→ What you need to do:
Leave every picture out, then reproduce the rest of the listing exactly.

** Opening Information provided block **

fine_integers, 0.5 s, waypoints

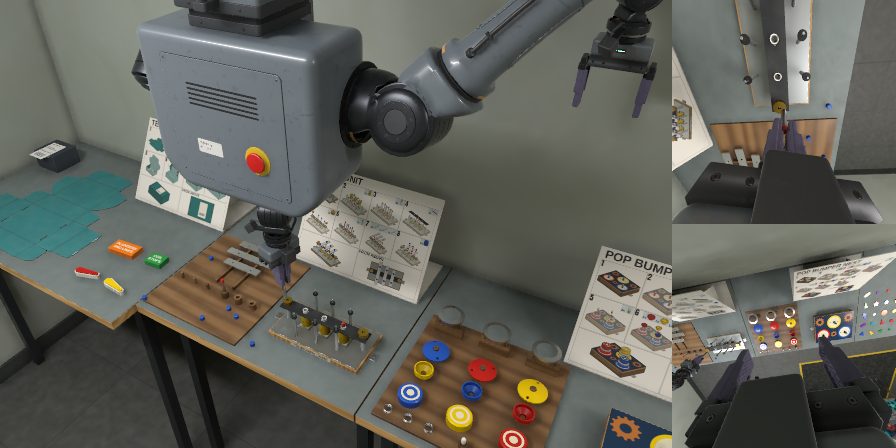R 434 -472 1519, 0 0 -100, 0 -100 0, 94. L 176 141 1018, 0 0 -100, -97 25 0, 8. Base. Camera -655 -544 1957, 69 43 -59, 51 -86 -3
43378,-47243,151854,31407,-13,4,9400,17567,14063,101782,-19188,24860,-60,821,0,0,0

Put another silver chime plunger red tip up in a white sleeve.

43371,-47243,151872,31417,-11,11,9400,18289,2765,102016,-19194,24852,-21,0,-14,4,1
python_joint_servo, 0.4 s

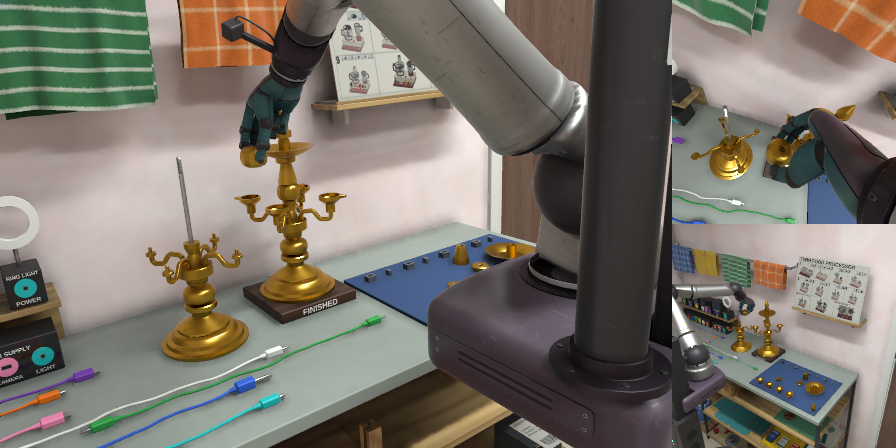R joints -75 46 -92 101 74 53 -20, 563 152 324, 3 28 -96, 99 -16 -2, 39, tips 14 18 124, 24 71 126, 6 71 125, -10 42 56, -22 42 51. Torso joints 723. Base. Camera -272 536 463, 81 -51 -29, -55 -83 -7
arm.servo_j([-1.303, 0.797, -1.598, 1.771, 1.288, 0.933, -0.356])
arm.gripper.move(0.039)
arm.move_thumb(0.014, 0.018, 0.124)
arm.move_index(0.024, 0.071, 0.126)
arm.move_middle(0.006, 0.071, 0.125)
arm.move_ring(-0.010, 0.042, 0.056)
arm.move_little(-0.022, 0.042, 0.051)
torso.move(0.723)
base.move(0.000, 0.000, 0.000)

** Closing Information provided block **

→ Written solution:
fine_integers, 0.5 s, waypoints

R 434 -472 1519, 0 0 -100, 0 -100 0, 94. L 176 141 1018, 0 0 -100, -97 25 0, 8. Base. Camera -655 -544 1957, 69 43 -59, 51 -86 -3
43378,-47243,151854,31407,-13,4,9400,17567,14063,101782,-19188,24860,-60,821,0,0,0

Put another silver chime plunger red tip up in a white sleeve.

43371,-47243,151872,31417,-11,11,9400,18289,2765,102016,-19194,24852,-21,0,-14,4,1
python_joint_servo, 0.4 s

R joints -75 46 -92 101 74 53 -20, 563 152 324, 3 28 -96, 99 -16 -2, 39, tips 14 18 124, 24 71 126, 6 71 125, -10 42 56, -22 42 51. Torso joints 723. Base. Camera -272 536 463, 81 -51 -29, -55 -83 -7
arm.servo_j([-1.303, 0.797, -1.598, 1.771, 1.288, 0.933, -0.356])
arm.gripper.move(0.039)
arm.move_thumb(0.014, 0.018, 0.124)
arm.move_index(0.024, 0.071, 0.126)
arm.move_middle(0.006, 0.071, 0.125)
arm.move_ring(-0.010, 0.042, 0.056)
arm.move_little(-0.022, 0.042, 0.051)
torso.move(0.723)
base.move(0.000, 0.000, 0.000)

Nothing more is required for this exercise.